Neha Talluri · Answer 8 · Thu Jan 11 2024 05:18:36 GMT+0800 (China Standard Time)

global variables:

// key: (node1, node2), value: (directionality, weight)
directed_edges = dict()
undirected_edges = dict()

construct_digraph:

if d = D:
check for edge in directed_edges:
if weight is lower than newer edge, then replace with newer edges weight
check if edge in undirected_edges:
remove from undirected_edges, and place in directed_edges

otherwise add edge to directed_edges dictionary as (node1, node2) = (D, weight)

if d = U:
check for edge in directed_edges:
skip
check if edge in undirected_edges:
if weight is lower than newer edge, then replace with newer edges weight

otherwise add edge to undirected_edges dictionary as (node1, node2) = (U, weight)

for edge in each dictionary:
add edges based on directionality to G

write_output_to_sif:

for the edge chosen,
// node1 is the tail
// node2 is the head
check if (node1, node2) is in directed_edges dict:
write output with a directed edge
otherwise check if (node1, node2) or (node2, node1) is in the undirected_edges dict:
write output with an undirected edge

Anthony Gitter · Answer 9 · Thu Jan 11 2024 06:23:36 GMT+0800 (China Standard Time)

This logic looks good to me

Neha Talluri · Answer 10 · Thu Jan 18 2024 04:56:52 GMT+0800 (China Standard Time)

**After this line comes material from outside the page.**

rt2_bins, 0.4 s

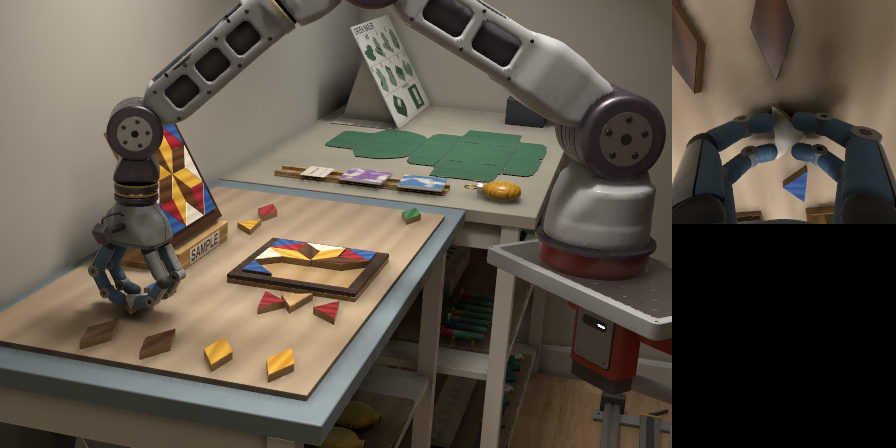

test cases for the new code:

all directed edges that are added to the directed_dict are unique
for duplicate directed edges, the higher edge weight is chosen
check that if the same edge that is both directed and undirected in the input, that the code prioritizes the directed edge
all undirected edges that are added to the undirected_dict are unique
an undirected edge is not added if a directed edge of the same edge in either direction already exists in directed_dict
for duplicate undirected edges, the higher edge weight is chosen
empty input